I'm on my first MVC project and am at a point where I need to implement my membership system. I'm not sure whether using the out-of-the-box membership system is a good choice for me given that all I need is a simple login/registration system like the one at Digg. My UserId field is a foreign key to many other tables, which is why I think it might be easiest to use my own database with a single Users table to store id/username/email/password. At the same time I need to allow my users to authenticate via their Facebook or Twitter accounts.

What do you suggest? Should I use an over-simplified system like the one here http://mikehadlow.blogspot.com/2008/03/forms-authentication-with-mvc-framework.html, or should I create a CustomMembershipProvider to use my own DB, or should I use the out of the box solution?

Please share any good tutorials on this topic.
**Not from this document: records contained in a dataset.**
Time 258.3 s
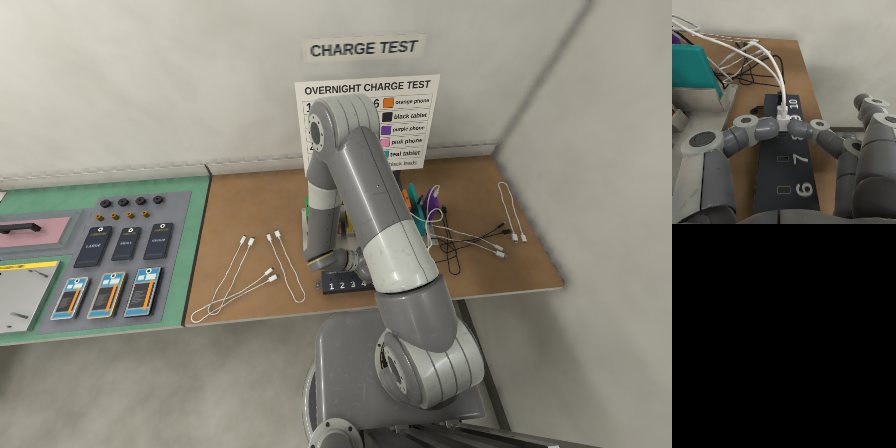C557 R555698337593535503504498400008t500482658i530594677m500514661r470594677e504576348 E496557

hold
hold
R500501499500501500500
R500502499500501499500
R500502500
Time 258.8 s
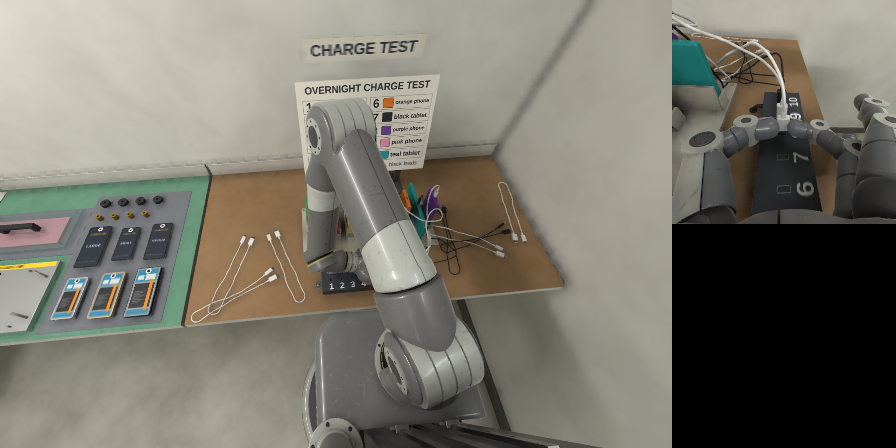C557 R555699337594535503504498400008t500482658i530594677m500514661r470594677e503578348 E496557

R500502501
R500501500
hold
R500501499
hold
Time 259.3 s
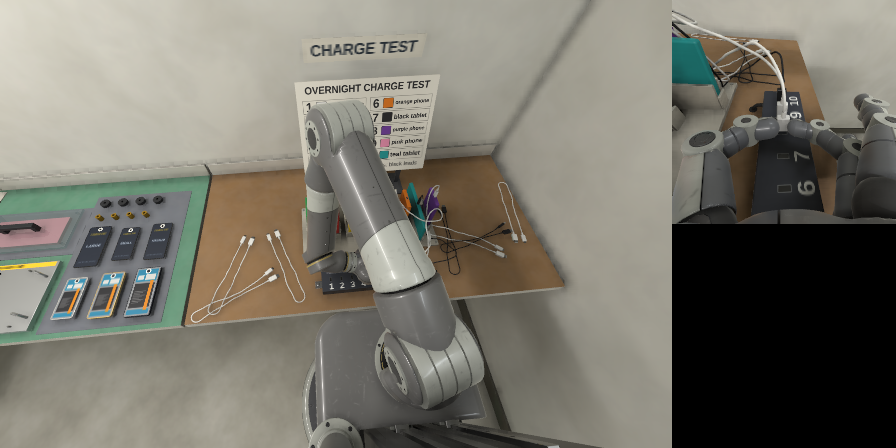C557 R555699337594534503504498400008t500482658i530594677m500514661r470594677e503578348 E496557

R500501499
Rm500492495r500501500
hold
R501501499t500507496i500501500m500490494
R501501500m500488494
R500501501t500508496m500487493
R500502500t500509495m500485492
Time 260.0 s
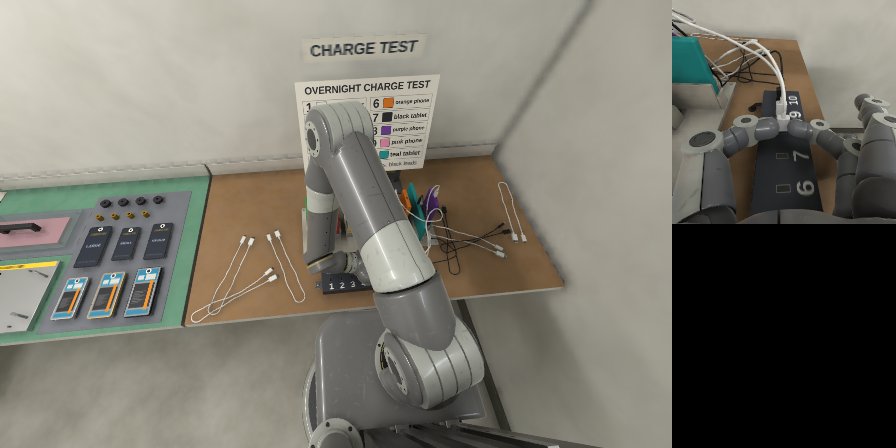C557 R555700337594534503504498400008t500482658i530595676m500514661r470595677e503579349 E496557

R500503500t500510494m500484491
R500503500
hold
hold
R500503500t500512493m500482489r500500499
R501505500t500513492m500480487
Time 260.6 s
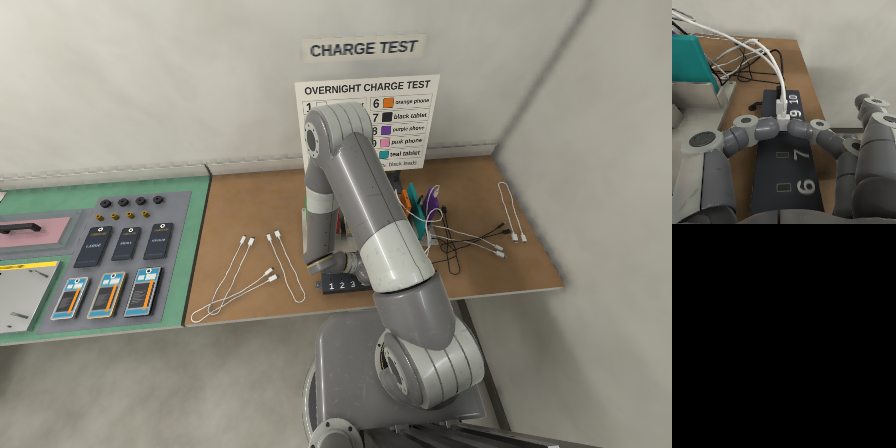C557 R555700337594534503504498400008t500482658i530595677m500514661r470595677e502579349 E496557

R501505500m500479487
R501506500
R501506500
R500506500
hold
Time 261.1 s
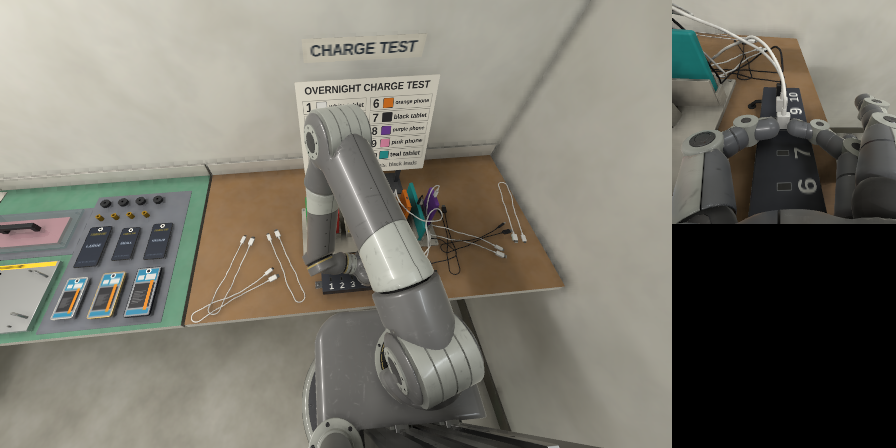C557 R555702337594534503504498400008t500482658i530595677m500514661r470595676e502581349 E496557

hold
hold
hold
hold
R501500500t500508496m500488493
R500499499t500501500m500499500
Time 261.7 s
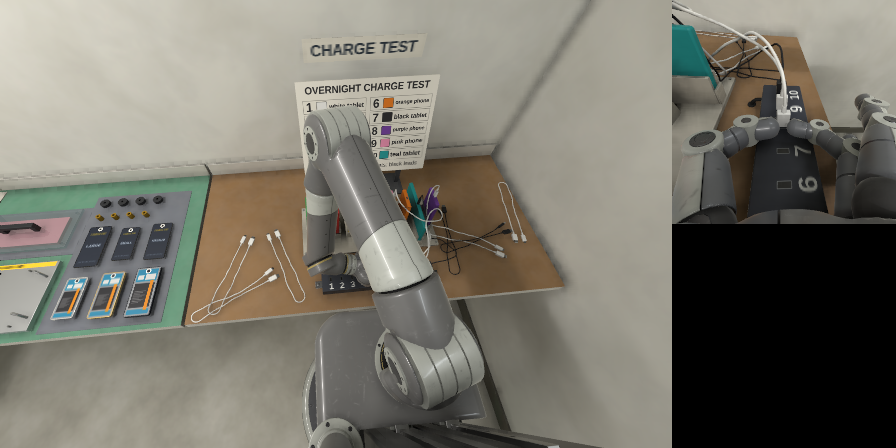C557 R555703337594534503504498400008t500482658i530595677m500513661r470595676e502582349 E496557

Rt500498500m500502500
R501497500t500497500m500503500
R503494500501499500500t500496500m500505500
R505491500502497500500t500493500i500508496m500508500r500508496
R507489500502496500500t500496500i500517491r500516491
Thanks.

A: 

The article you posted will be suffucient. However you want to make sure you encrypt the passwords and that you verify that the password HASHES match. Not the passwords themselves.

You will probably also want another field in your table for external id, so your user records could be forms auth based or external id.

Chris Marisic
A: 

Rolling your own security stack is an exercise fraught with peril. It may seem simple on the surface but there are less than obvious issues that will only appear when you are three days in with no sleep.

Do you want to learn MVC or do you want to break your momentum and divide your attention on something that is already implemented for you?

You can always go back and replumb the membership system at a later date.

Just my advice: never roll your own when what is present can serve.

Sky Sanders
I ended up using the existing membership framework, but implemented my own custom provider.